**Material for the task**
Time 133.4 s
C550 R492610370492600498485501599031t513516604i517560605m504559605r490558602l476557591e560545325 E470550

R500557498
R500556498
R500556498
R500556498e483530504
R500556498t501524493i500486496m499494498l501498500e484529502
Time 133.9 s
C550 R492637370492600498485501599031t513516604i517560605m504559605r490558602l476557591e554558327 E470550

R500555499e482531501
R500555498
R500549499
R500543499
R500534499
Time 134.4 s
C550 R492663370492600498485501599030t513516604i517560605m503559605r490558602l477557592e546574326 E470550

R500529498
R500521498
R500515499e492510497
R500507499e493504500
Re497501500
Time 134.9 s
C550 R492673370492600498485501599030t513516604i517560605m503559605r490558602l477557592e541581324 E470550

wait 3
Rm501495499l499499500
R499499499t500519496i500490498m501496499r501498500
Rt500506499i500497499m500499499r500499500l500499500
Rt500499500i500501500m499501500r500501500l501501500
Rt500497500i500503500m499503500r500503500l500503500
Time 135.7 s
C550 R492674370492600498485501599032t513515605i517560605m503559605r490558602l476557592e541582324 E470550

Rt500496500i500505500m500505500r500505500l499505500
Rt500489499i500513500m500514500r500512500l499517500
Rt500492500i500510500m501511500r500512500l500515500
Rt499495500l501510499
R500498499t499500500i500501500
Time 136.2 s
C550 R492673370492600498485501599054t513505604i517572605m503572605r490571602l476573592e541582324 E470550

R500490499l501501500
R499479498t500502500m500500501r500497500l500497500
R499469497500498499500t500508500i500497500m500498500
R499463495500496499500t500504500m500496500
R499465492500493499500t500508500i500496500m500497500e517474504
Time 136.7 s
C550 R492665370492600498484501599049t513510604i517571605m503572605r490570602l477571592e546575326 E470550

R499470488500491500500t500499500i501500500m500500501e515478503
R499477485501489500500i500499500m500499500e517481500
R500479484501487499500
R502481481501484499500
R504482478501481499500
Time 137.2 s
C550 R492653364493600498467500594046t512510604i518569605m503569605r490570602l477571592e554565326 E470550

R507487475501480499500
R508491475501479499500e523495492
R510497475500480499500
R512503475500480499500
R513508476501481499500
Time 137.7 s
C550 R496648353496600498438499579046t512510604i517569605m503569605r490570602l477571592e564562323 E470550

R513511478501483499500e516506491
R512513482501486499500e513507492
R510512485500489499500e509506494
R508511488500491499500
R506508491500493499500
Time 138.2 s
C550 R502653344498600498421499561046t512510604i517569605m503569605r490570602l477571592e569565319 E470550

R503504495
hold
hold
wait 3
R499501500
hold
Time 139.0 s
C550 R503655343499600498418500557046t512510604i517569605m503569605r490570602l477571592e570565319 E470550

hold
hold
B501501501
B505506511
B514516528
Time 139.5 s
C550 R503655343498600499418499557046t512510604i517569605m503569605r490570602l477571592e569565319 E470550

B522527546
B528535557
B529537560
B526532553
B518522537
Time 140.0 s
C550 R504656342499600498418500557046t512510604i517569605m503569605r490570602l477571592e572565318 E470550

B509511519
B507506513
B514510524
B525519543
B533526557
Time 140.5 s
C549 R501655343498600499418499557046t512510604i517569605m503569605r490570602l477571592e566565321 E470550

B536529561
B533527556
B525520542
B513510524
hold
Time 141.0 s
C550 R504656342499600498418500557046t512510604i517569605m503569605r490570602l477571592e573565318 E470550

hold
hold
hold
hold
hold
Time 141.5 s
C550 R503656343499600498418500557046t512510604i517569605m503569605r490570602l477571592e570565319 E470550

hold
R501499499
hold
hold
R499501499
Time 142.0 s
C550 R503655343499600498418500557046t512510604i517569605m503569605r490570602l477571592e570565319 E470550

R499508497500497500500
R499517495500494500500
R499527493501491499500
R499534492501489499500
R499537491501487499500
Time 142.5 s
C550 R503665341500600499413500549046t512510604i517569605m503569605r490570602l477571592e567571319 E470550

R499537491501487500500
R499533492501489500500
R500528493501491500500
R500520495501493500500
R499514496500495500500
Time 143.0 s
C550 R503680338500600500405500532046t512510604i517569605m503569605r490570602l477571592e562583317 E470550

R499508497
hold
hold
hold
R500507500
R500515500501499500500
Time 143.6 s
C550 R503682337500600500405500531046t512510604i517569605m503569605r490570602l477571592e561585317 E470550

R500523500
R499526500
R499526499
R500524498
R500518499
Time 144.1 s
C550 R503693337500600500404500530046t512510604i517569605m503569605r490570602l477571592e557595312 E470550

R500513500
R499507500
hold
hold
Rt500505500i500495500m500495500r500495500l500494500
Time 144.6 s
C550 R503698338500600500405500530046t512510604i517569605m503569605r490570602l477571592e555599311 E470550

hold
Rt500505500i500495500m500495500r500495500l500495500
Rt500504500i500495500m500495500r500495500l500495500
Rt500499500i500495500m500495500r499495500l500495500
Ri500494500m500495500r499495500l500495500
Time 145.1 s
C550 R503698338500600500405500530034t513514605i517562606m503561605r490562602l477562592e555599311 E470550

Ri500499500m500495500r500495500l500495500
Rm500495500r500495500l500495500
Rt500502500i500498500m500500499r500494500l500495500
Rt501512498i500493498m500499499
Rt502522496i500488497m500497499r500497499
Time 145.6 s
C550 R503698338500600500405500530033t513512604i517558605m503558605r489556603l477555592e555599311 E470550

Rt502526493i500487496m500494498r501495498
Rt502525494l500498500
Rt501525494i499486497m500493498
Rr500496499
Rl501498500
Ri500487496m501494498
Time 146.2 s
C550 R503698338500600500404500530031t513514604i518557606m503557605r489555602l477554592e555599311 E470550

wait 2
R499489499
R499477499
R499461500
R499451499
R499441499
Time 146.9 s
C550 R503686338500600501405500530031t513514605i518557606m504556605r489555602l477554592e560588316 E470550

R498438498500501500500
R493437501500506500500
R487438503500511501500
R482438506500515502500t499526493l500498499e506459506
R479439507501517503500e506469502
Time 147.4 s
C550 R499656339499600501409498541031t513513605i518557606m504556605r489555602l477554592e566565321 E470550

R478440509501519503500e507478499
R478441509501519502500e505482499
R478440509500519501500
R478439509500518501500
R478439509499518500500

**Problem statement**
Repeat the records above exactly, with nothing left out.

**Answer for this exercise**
Time 133.4 s
C550 R492610370492600498485501599031t513516604i517560605m504559605r490558602l476557591e560545325 E470550

R500557498
R500556498
R500556498
R500556498e483530504
R500556498t501524493i500486496m499494498l501498500e484529502
Time 133.9 s
C550 R492637370492600498485501599031t513516604i517560605m504559605r490558602l476557591e554558327 E470550

R500555499e482531501
R500555498
R500549499
R500543499
R500534499
Time 134.4 s
C550 R492663370492600498485501599030t513516604i517560605m503559605r490558602l477557592e546574326 E470550

R500529498
R500521498
R500515499e492510497
R500507499e493504500
Re497501500
Time 134.9 s
C550 R492673370492600498485501599030t513516604i517560605m503559605r490558602l477557592e541581324 E470550

wait 3
Rm501495499l499499500
R499499499t500519496i500490498m501496499r501498500
Rt500506499i500497499m500499499r500499500l500499500
Rt500499500i500501500m499501500r500501500l501501500
Rt500497500i500503500m499503500r500503500l500503500
Time 135.7 s
C550 R492674370492600498485501599032t513515605i517560605m503559605r490558602l476557592e541582324 E470550

Rt500496500i500505500m500505500r500505500l499505500
Rt500489499i500513500m500514500r500512500l499517500
Rt500492500i500510500m501511500r500512500l500515500
Rt499495500l501510499
R500498499t499500500i500501500
Time 136.2 s
C550 R492673370492600498485501599054t513505604i517572605m503572605r490571602l476573592e541582324 E470550

R500490499l501501500
R499479498t500502500m500500501r500497500l500497500
R499469497500498499500t500508500i500497500m500498500
R499463495500496499500t500504500m500496500
R499465492500493499500t500508500i500496500m500497500e517474504
Time 136.7 s
C550 R492665370492600498484501599049t513510604i517571605m503572605r490570602l477571592e546575326 E470550

R499470488500491500500t500499500i501500500m500500501e515478503
R499477485501489500500i500499500m500499500e517481500
R500479484501487499500
R502481481501484499500
R504482478501481499500
Time 137.2 s
C550 R492653364493600498467500594046t512510604i518569605m503569605r490570602l477571592e554565326 E470550

R507487475501480499500
R508491475501479499500e523495492
R510497475500480499500
R512503475500480499500
R513508476501481499500
Time 137.7 s
C550 R496648353496600498438499579046t512510604i517569605m503569605r490570602l477571592e564562323 E470550

R513511478501483499500e516506491
R512513482501486499500e513507492
R510512485500489499500e509506494
R508511488500491499500
R506508491500493499500
Time 138.2 s
C550 R502653344498600498421499561046t512510604i517569605m503569605r490570602l477571592e569565319 E470550

R503504495
hold
hold
wait 3
R499501500
hold
Time 139.0 s
C550 R503655343499600498418500557046t512510604i517569605m503569605r490570602l477571592e570565319 E470550

hold
hold
B501501501
B505506511
B514516528
Time 139.5 s
C550 R503655343498600499418499557046t512510604i517569605m503569605r490570602l477571592e569565319 E470550

B522527546
B528535557
B529537560
B526532553
B518522537
Time 140.0 s
C550 R504656342499600498418500557046t512510604i517569605m503569605r490570602l477571592e572565318 E470550

B509511519
B507506513
B514510524
B525519543
B533526557
Time 140.5 s
C549 R501655343498600499418499557046t512510604i517569605m503569605r490570602l477571592e566565321 E470550

B536529561
B533527556
B525520542
B513510524
hold
Time 141.0 s
C550 R504656342499600498418500557046t512510604i517569605m503569605r490570602l477571592e573565318 E470550

hold
hold
hold
hold
hold
Time 141.5 s
C550 R503656343499600498418500557046t512510604i517569605m503569605r490570602l477571592e570565319 E470550

hold
R501499499
hold
hold
R499501499
Time 142.0 s
C550 R503655343499600498418500557046t512510604i517569605m503569605r490570602l477571592e570565319 E470550

R499508497500497500500
R499517495500494500500
R499527493501491499500
R499534492501489499500
R499537491501487499500
Time 142.5 s
C550 R503665341500600499413500549046t512510604i517569605m503569605r490570602l477571592e567571319 E470550

R499537491501487500500
R499533492501489500500
R500528493501491500500
R500520495501493500500
R499514496500495500500
Time 143.0 s
C550 R503680338500600500405500532046t512510604i517569605m503569605r490570602l477571592e562583317 E470550

R499508497
hold
hold
hold
R500507500
R500515500501499500500
Time 143.6 s
C550 R503682337500600500405500531046t512510604i517569605m503569605r490570602l477571592e561585317 E470550

R500523500
R499526500
R499526499
R500524498
R500518499
Time 144.1 s
C550 R503693337500600500404500530046t512510604i517569605m503569605r490570602l477571592e557595312 E470550

R500513500
R499507500
hold
hold
Rt500505500i500495500m500495500r500495500l500494500
Time 144.6 s
C550 R503698338500600500405500530046t512510604i517569605m503569605r490570602l477571592e555599311 E470550

hold
Rt500505500i500495500m500495500r500495500l500495500
Rt500504500i500495500m500495500r500495500l500495500
Rt500499500i500495500m500495500r499495500l500495500
Ri500494500m500495500r499495500l500495500
Time 145.1 s
C550 R503698338500600500405500530034t513514605i517562606m503561605r490562602l477562592e555599311 E470550

Ri500499500m500495500r500495500l500495500
Rm500495500r500495500l500495500
Rt500502500i500498500m500500499r500494500l500495500
Rt501512498i500493498m500499499
Rt502522496i500488497m500497499r500497499
Time 145.6 s
C550 R503698338500600500405500530033t513512604i517558605m503558605r489556603l477555592e555599311 E470550

Rt502526493i500487496m500494498r501495498
Rt502525494l500498500
Rt501525494i499486497m500493498
Rr500496499
Rl501498500
Ri500487496m501494498
Time 146.2 s
C550 R503698338500600500404500530031t513514604i518557606m503557605r489555602l477554592e555599311 E470550

wait 2
R499489499
R499477499
R499461500
R499451499
R499441499
Time 146.9 s
C550 R503686338500600501405500530031t513514605i518557606m504556605r489555602l477554592e560588316 E470550

R498438498500501500500
R493437501500506500500
R487438503500511501500
R482438506500515502500t499526493l500498499e506459506
R479439507501517503500e506469502
Time 147.4 s
C550 R499656339499600501409498541031t513513605i518557606m504556605r489555602l477554592e566565321 E470550

R478440509501519503500e507478499
R478441509501519502500e505482499
R478440509500519501500
R478439509500518501500
R478439509499518500500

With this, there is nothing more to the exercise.